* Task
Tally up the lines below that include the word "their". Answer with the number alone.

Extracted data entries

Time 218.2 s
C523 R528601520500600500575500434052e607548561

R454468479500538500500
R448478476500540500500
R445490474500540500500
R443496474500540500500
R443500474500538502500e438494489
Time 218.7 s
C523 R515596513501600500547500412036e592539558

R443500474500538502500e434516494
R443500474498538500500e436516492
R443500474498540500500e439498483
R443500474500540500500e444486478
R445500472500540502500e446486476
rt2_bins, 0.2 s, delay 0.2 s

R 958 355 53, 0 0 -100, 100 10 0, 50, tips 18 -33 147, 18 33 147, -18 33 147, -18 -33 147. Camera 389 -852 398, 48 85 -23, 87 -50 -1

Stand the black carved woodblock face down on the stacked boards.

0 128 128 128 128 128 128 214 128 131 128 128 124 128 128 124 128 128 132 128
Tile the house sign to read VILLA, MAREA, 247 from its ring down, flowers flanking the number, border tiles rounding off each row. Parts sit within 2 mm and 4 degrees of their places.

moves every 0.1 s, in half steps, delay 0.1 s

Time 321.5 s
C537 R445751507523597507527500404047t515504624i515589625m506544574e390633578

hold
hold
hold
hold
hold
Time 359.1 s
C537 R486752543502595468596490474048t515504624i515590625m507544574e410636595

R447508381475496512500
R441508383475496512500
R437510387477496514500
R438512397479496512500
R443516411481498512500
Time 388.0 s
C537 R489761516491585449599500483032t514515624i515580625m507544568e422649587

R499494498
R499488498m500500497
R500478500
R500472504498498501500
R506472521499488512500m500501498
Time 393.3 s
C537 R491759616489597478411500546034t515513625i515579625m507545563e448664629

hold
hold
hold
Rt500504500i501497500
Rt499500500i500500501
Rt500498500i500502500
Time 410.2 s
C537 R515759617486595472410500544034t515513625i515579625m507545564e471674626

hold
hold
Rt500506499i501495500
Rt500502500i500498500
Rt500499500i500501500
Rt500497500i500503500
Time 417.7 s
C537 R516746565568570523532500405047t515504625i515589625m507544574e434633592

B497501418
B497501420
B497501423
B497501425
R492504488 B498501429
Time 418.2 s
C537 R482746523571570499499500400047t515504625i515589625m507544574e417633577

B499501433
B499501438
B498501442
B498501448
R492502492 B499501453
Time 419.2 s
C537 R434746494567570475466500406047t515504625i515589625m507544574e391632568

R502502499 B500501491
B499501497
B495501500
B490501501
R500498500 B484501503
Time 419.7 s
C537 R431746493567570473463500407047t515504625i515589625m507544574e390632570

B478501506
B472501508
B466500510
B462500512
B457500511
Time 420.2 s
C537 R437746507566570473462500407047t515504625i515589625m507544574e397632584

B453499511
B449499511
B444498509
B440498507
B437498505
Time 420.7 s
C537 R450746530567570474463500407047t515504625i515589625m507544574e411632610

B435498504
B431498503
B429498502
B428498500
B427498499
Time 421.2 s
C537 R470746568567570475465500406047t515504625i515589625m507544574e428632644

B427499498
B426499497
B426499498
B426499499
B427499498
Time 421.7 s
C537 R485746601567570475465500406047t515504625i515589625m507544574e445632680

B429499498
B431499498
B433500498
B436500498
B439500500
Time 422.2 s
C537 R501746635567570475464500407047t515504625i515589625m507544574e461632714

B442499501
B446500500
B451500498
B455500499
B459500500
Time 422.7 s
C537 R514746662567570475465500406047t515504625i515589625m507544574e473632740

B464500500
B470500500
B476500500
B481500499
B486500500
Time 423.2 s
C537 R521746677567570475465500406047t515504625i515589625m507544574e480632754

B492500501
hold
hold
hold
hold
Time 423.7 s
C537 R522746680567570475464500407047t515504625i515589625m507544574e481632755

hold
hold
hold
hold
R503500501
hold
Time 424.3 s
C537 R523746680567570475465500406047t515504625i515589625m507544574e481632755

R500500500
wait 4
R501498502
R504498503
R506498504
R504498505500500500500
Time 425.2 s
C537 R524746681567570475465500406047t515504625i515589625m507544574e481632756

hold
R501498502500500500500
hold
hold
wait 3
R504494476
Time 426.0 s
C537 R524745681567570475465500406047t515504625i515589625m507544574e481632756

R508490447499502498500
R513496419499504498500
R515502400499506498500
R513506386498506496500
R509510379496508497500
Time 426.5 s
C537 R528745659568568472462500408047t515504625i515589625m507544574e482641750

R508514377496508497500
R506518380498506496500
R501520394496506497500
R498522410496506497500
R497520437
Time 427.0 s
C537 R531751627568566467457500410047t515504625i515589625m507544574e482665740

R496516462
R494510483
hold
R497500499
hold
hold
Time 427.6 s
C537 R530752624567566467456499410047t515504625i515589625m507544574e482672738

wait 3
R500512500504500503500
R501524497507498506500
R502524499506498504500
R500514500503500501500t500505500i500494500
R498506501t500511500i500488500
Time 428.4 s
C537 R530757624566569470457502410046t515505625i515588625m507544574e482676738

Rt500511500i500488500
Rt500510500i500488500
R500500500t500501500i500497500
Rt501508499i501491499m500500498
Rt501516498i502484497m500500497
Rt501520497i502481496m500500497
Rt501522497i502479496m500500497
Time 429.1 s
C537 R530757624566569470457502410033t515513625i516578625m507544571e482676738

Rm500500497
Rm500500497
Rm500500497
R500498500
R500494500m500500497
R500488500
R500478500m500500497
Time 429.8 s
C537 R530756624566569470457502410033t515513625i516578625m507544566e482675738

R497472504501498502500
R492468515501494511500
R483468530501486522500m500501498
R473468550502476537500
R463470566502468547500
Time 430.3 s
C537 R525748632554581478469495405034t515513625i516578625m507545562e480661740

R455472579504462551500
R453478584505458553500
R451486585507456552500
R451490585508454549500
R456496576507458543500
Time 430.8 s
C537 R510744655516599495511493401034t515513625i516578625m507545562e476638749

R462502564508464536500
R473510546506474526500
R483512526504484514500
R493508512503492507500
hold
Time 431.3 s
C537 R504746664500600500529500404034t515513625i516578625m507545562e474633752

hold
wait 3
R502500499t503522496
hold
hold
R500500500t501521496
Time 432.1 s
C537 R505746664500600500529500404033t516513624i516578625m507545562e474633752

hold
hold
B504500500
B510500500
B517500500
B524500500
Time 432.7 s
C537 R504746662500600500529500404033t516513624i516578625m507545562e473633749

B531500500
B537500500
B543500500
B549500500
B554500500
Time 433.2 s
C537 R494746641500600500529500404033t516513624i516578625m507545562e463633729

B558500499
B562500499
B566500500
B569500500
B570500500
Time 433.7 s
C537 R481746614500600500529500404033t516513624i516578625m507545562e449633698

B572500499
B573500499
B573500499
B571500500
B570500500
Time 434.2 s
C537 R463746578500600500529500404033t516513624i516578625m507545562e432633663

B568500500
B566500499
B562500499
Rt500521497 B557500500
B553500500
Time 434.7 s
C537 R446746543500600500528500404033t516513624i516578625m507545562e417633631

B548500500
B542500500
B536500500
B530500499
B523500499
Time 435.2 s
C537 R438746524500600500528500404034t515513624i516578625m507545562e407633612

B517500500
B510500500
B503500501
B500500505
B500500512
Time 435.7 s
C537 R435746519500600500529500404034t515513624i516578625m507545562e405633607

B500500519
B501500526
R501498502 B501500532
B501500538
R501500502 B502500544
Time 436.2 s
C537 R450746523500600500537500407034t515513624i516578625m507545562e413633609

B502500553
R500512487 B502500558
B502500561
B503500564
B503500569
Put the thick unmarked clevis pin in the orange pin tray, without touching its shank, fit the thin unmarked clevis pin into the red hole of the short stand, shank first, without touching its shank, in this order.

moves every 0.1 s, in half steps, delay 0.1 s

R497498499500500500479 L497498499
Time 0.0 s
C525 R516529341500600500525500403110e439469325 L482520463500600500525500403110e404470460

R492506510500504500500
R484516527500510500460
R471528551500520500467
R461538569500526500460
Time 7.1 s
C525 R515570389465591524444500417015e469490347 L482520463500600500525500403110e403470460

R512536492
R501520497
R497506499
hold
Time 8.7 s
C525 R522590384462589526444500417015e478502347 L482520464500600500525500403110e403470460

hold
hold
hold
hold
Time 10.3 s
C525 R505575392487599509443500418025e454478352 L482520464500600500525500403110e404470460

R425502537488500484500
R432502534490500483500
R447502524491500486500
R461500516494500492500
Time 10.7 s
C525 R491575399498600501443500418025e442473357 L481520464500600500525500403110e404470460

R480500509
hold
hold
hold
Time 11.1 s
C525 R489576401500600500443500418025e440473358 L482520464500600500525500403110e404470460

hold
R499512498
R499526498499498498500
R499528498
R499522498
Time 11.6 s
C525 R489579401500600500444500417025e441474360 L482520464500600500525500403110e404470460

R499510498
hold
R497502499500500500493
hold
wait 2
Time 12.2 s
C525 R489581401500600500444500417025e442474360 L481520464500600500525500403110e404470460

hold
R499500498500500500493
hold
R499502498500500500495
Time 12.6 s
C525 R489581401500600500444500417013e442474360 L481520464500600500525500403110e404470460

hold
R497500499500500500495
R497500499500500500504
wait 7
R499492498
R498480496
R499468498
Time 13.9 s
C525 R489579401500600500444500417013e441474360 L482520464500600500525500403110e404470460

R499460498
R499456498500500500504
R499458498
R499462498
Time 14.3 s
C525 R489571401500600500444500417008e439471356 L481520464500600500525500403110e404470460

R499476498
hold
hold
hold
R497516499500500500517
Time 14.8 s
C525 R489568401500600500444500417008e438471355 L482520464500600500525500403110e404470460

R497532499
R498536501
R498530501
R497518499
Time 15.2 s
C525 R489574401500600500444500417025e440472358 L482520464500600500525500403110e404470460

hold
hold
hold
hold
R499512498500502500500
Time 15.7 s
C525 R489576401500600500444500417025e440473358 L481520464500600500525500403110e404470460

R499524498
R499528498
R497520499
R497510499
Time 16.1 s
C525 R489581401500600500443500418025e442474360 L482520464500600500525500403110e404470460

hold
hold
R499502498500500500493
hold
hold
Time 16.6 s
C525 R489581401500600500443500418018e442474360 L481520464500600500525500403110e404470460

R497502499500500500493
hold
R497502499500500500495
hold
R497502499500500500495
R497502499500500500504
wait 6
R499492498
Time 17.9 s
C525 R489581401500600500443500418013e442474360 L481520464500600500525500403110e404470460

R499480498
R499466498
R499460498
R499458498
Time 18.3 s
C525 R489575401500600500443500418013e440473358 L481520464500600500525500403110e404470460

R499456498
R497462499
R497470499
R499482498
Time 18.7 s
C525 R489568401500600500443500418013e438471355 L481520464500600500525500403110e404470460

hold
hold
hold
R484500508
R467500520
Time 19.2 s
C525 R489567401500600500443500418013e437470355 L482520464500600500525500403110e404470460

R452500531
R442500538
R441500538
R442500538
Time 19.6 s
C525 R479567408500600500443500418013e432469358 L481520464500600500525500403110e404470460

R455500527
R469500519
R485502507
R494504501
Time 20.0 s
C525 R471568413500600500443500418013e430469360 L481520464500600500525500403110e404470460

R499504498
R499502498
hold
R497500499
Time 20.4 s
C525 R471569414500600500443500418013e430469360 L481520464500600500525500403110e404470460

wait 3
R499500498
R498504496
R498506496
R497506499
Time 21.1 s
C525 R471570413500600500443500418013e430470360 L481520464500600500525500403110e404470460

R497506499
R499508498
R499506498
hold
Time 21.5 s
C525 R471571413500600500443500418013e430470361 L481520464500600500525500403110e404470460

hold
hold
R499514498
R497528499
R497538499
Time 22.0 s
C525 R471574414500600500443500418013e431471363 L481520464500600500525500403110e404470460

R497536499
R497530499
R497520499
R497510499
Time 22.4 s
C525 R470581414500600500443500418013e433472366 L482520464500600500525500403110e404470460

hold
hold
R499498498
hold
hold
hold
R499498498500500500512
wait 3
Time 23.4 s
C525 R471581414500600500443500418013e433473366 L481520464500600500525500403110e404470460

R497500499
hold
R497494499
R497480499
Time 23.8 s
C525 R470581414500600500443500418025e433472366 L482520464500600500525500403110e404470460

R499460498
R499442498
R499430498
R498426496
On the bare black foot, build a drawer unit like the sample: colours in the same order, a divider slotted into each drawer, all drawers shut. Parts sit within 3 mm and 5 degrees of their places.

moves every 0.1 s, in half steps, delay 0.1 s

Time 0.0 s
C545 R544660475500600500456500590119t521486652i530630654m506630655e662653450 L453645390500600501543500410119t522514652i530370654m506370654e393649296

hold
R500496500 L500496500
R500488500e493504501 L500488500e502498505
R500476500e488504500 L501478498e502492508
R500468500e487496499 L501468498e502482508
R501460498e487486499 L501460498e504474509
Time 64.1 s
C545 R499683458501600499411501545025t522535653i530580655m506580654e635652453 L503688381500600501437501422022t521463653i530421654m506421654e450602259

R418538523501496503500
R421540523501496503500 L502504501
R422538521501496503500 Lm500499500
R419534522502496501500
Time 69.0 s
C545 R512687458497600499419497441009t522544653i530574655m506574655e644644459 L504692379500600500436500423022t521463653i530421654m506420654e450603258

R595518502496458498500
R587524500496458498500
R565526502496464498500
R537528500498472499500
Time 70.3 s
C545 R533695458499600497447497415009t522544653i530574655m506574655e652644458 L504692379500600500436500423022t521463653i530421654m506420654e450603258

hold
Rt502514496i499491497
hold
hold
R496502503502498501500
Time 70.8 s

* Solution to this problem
2